So in this short burst of a blog I thought I'd touch on equipment and the fact that so many of my students have no idea how to truly operate it to get the most out of it. When to change settings, how to navigate the UI, manual controls for white balance, contrast, color, time lapse, video settings and so on. I implore to get familiar with there camera, sitting down with their manual and camera and learning its menu, buttons, settings, and customizing functions and buttons. You need to know what your camera is capable of! It's a mini computer, containing features hidden within. Know how to use it to your advantage concerning exposure to achieve the best results for the light and timing. You don't need a highend camera like a Nikon D850 or a 100 megapixel Fujifilm GFX-100, even know how to work that camera app you bought in you iPhone will make for better photos/video's in the end. You don't always need a tripod these days for captures in low light of even waterfalls, but it helps. As for static images, I often see landscapers who almost never shoot without a tripod. Today's technology, with high ISO noise reduction in-body and lens based image stabilization, and wide aperture lens. We can shoot with confidence that our camera will get it right if you know how to use it to it's fullest potential. I do know many use layers, HDR, focus bracketing, etc, and that calls for a tripod in many cases.

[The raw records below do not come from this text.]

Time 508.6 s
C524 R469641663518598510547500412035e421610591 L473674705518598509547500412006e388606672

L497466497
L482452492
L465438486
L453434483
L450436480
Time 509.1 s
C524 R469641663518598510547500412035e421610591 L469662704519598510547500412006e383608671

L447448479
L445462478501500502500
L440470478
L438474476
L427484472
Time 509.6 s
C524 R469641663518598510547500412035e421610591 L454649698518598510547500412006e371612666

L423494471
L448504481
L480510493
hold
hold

But finally my point is, if you know how to set up your camera, you're familiar with it's operation, settings, modes, kelvin, noise levels and focus your chances of gaining a better outcome are assured. And don't be afraid to use RAW exposure for difficult situations. In the last few years though I will say that the latest crop of mirrorless camera's have excellent JPEG abilities. I am amazed by the pliability of the files of recent camera's from the big 5 companies, especially Nikon.

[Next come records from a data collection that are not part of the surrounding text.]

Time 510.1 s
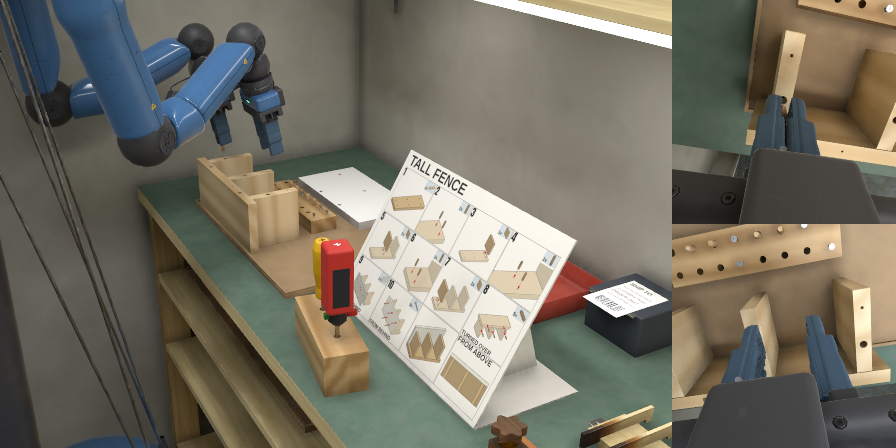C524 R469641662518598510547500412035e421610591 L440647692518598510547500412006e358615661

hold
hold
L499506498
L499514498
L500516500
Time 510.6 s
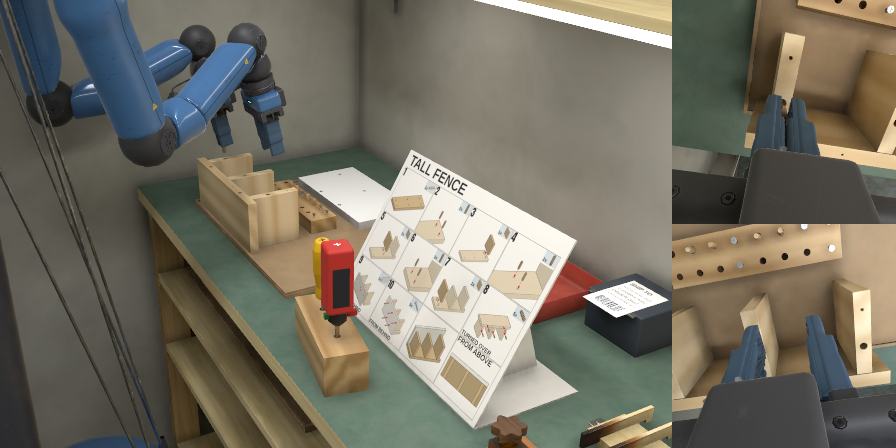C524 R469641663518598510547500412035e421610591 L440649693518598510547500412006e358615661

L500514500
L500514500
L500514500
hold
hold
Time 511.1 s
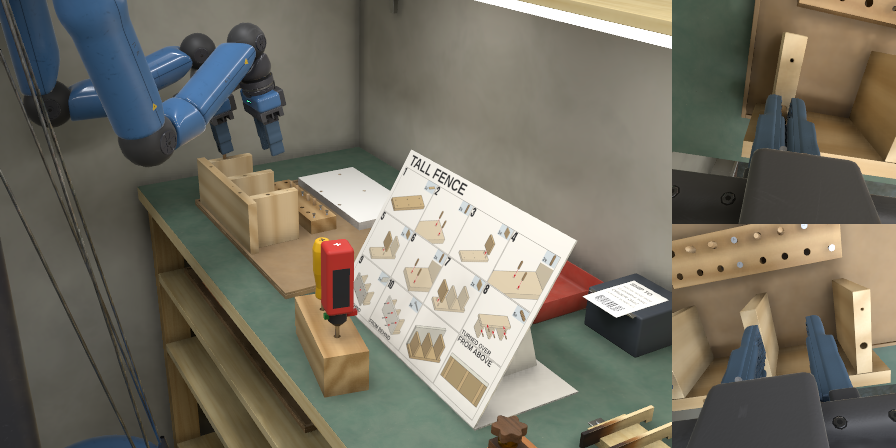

So after you get the shot, please don't overwork it in photoshop or lightroom or what ever software you use. Be wary of your contrast, not too much, not too little. I see so many nice images ruined with too little or to much contrast. So all in all get out there, have fun and make sure you know how to get the best from your camera. It will reward you, it will keep your mind sharp remembering just what you need to do to get the best from that light.